For many problems, the steepest descent method is very slow. Although the method usually works well in the early steps, as a stationary point is approached, it descends very slowly with zigzagging phenomena. There are some ways to overcome these difficulties of zigzagging by deflecting the gradient. Rather then moving along $d=-\nabla f(x)$, we can move along $d=-D\nabla f(x)\ $([8], [9], [10], [12], [13], [14], [15], [17], [21], [22], [23], [24], [25], [31], [32], [33]) or along $d=-\nabla f(x)+g\ $([18], [19], [20], [21], [27], [29], [30]), where $D$ is an appropriate matrix, and $g$ is an appropriate vector.
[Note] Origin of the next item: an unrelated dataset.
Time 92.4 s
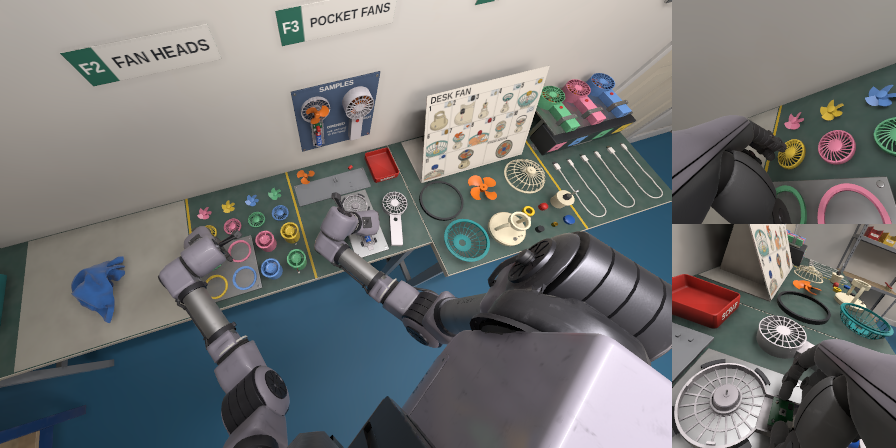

In [16] Benzine and Djeghaba provided another solution to this problem by accelerating the convergence of the gradient method.

They achieved this goal by designing a new algorithm, named the epsilon steepest descent algorithm, in which the Wynn epsilon algorithm ([1], [6], [35], [36]) and exact line searches played a prominent role.

In this work we accelerate the convergence of the gradient method by using the Florent Cordellier epsilon algorithm ([11]).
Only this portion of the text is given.